According to her, the strategies and activities put in place to address core foundational learning issues in the state include scripted lesson plans, which involve technical analysis of learning materials for early-grade reading and recommendations and resources for areas of improvement to build frameworks, manuals, guidelines and processes for developing and deploying thee scripted lesson plans.

She noted that Learning and Development Officers (LDOs) provided regular coaching, support and feedback to teachers through a framework for assessing and benchmarking teachers’ performance so as to institutionalise performance-based evaluation and provide tailored capacity-building support for in-service teacher professional development.
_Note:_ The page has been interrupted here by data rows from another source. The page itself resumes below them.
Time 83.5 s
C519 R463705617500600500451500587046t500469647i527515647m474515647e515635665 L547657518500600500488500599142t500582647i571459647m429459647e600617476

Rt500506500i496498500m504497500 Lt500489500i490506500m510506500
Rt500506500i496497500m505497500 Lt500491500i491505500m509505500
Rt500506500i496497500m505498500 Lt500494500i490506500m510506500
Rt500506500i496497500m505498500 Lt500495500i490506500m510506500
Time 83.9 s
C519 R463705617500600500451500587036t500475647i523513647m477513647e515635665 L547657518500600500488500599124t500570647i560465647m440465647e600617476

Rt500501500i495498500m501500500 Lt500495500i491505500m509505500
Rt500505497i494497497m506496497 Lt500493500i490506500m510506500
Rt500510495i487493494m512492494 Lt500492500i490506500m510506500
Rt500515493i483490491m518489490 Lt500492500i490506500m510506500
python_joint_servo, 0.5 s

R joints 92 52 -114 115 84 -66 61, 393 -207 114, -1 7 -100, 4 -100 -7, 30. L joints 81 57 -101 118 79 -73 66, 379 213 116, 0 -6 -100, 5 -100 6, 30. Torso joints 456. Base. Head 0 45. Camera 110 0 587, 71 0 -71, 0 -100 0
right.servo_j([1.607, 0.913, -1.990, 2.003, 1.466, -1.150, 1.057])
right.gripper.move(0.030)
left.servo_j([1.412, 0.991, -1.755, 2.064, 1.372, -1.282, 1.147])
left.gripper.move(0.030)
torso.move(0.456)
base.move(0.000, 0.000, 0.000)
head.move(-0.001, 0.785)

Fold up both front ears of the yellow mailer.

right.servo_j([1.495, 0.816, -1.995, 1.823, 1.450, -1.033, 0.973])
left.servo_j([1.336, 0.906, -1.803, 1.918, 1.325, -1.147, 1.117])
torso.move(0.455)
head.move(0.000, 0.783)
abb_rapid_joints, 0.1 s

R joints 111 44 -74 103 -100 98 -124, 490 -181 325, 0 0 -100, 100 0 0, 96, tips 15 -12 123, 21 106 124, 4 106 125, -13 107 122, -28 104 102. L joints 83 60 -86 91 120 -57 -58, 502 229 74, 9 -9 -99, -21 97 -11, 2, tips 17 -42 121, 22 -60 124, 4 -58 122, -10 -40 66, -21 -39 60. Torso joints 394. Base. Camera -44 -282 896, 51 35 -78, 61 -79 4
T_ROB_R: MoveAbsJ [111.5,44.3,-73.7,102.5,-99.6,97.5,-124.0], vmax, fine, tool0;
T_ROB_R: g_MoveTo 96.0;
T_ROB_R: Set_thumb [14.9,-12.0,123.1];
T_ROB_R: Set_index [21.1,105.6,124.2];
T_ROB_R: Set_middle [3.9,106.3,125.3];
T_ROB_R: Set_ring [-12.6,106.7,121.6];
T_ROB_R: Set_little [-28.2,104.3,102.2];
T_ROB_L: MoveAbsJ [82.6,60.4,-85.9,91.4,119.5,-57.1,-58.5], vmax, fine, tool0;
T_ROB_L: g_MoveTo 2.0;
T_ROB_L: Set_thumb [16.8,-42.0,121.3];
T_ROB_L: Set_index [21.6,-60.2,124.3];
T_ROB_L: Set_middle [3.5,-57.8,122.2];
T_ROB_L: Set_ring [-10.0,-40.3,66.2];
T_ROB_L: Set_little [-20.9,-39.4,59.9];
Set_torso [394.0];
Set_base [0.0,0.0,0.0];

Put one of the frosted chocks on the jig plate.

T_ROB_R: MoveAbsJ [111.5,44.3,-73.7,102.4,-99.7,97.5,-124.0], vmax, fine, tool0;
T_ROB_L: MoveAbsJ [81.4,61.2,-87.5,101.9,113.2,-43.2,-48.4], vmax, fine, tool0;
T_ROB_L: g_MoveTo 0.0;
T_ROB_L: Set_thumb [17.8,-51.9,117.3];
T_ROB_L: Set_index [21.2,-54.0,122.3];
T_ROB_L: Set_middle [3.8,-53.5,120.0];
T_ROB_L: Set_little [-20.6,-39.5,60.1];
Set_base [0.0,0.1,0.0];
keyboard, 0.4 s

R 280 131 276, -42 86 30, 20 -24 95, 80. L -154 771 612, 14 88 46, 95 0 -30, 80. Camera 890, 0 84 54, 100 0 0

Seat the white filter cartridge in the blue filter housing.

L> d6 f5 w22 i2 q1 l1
She added that regular visits to schools by Quality Assurance officers (QAOs) helped in ensuring that instructional materials were available and used appropriately in the classrooms, while the state also prioritised printing and procuring necessary textbooks; especially in lower grades to offer foundational literacy programmes.

Edo BEST, according to her, has enhanced an increase in the amount of teaching in the schools leading to improved learning up to seven per cent larger learning gains in numeracy and six per cent larger learning gains in literacy in Edo BEST schools compared with non-Edo BEST schools.

Speaking on the outcome, Mrs Salami said the state recorded increased enrollment in schools.

She said, “Since the inception of Edo BEST there has been a tremendous increase in the enrolment of children into ECCDE, which has culminated in the overall enrollment of children into junior and senior primary schools, thereby reducing the number of out-of-school children.”

She further said the ECCDE 1 and 2 currently provided most enrolment records for ECCDE 3 and subsequently Primary 1, and that, “This way we will have more pupils out of the streets and into our classrooms.”

The Principal of Samuel Ogbemudia Girls College, Benin City, Edo State, Josephine Igbinedu, said various mechanisms were put in place to tackle out-of-school challenges and to ensure that those that attended school stayed and learned.

Igbinedu said the state government provided an enabling learning environment and that the teachers were monitored to ensure that they taught the students adequately.

She further said the School-Based Management Committee (SBMC) was also collaborating with school managements to ensure efficiency while Parents-Teacher Associations (PTAs) also served as an avenue to evaluate performance of the children and address any matter arising.

Some of the students in the junior class in the school who spoke to Daily Trust, Freda Ogierhiakhi, Victoria Adams and Jane Onyilamu, agreed that their teachers taught them through the use of tablets and that they were gaining more knowledge and improving in their study.  

Meanwhile, UNICEF urged the Edo State Government to scale up and ensure sustainability of the Edo Best programme.